“Bir diktatörün liberal yoldan yönetimde bulunmasının mümkün olacağını” savunan Hayek’ten CHP lideri Kemal Kılıçdaroğlu ile Zafer Partisi lideri Ümit Özdağ arasında yapılan protokole karşı çıkan “liberal” yazar-çizer kadrosu uzun zamandır destekledikleri Kılıçdaroğlu’nu sert bir dille eleştirmeye başladı. Neymiş, CHP lideri de “faşist” olmuş! Protokole bakıyorum ve neden rahatsız olduklarını anlamaya çalışıyorum.
Küreselciler kaybetti ama direniyor
Madde madde bakalım:
1- Anayasamızın ilk 4 maddesi ve 66. madde de yer alan Türk Vatandaşlığı konusundaki tanımı ve içeriği korunacaktır.
İlk dört madde... Türkiye devletinin cumhuriyet olduğu vurgusu ve değiştirilemezliği! Bu maddede nasıl bir sorun var?
2- 1924 yılında kurulan milli-üniter-laik devletten asla taviz verilmeyecektir. Bu değerlere bağlı kalınacaktır.

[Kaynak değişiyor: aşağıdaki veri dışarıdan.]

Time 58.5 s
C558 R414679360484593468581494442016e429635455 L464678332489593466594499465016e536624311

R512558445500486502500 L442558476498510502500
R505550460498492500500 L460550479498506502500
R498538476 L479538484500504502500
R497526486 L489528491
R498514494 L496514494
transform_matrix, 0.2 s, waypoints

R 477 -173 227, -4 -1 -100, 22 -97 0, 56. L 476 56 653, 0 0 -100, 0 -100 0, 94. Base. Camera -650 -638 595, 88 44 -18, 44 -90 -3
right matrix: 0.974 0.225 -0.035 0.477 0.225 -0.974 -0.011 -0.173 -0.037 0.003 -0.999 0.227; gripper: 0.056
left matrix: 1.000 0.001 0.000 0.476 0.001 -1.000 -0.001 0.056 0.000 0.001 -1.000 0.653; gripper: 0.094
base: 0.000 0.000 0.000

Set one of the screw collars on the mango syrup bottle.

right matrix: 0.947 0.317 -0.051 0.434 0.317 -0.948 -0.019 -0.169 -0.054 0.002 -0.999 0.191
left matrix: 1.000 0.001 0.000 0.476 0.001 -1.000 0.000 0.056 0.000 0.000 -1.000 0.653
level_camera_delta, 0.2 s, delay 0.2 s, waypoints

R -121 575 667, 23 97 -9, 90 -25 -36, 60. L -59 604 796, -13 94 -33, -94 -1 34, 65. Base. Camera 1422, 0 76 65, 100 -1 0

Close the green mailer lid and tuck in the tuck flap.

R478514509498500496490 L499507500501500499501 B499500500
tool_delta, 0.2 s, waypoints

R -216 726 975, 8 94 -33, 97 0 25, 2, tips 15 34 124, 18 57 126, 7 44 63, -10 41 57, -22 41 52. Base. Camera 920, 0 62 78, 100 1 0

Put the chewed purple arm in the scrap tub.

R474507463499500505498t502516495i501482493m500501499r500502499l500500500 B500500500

İşte rahatsız oldukları esas madde.
Milli, üniter ve laik olmak.
Bu liberal tayfa yıllardır ne diyordu:
“Ulus devlet bitti. Kemalizm tarihin sayfalarında kaldı, vazgeçin.” 1980 sonrası Ronald Reagan (ABD), Margaret Thatcher (İngiltere), Turgut Özal (Türkiye) iktidarlarında ana fikir “milli devlet yok, küresel köy var”dı. “Ilımlı İslam, tarikatlar, özelleştirmeler, kamu kurumlarının satılması, sendikaların etkisizleştirilmesi” vs... Sonra “son sosyalist devleti yıktık” dediler. Ama olmadı. Dünya bugün “küreselcilik çöktü” diyor ve yeni yol arayışlarında.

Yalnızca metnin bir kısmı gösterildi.